Mais do que um mundo compartilhado ou um lore que une as três histórias, a maior conexão entre esses três jogos é a exposição do jogador a uma alteridade absoluta, da qual nós vamos nos aproximando paulatinamente, até finalmente o nosso respeito e afeição por ela ser grande o suficiente para que a história do protagonista com essa alteridade nos emocione profundamente. E, afinal, um dos grandes consensos sobre esses jogos é que eles têm uma capacidade muito grande de nos emocionar. E essa emoção vem justamente do processo de trabalhar com uma criatura diferente, se apegar a ela e desenvolver um sentimento real.

A construção desses jogos, especialmente a de Shadow of the colossus, vai contra as décadas de representação da alteridade na nossa indústria, com outros que não são retratados diretamente como inimigos, e nem como subservientes ao jogador.
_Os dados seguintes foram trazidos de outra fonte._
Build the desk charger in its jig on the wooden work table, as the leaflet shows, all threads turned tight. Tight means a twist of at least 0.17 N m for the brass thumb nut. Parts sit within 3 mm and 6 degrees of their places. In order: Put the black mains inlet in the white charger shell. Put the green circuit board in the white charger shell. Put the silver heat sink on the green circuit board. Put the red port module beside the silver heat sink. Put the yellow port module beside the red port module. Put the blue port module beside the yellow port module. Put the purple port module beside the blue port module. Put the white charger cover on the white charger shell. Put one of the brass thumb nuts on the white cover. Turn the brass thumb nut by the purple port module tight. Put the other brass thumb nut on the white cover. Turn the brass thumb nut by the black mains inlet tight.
A gente poderia dizer que eles formam uma trilogia humanista, que acredita e trabalha para formar um ser humano que respeite o outro e perceba o potencial que ele pode oferecer à sua experiência, justamente porque ele é um outro.
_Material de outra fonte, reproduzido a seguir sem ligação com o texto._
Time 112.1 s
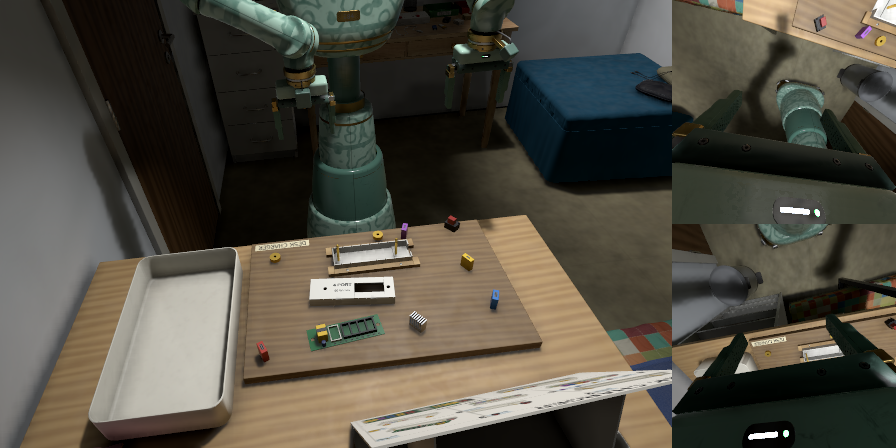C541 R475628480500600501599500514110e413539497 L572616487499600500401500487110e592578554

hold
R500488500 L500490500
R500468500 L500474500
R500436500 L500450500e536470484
Os outros jogos que eu listei antes também são muito importantes na discussão da alteridade simplista que marca a nossa indústria, porém eles são muito mais voltados a questionar o quanto a forma como jogos são estruturados facilitam o processo de atropelarmos a alteridade sem nem nos questionarmos, de atirarmos primeiro e perguntarmos depois. Porém, os jogos do Team ICO apresentam algo que eu considero ainda mais importante, que é a construção de um modelo que questione os problemas justamente por criar algo que ultrapasse esses problemas e apresente algo novo, poderoso e significativo. São, por isso, jogos fundamentais, não só para um jogador tradicional, mas para um ser humano.

E era isso que eu queria dizer sobre a questão da alteridade no trabalho do Team ICO. Este foi um texto talvez um pouco direto demais na discussão de questões prementes em nossa sociedade, mas, independentemente das questões do momento, esses jogos são um testamento de questões humanistas que existem também há dois mil anos, quando a gente recebeu o primeiro incentivo a amar, respeitar e defender o outro, mesmo que o que ameace o outro não nos ameace. É justo e importante defender e prosseguir neste caminho. Até a próxima análise!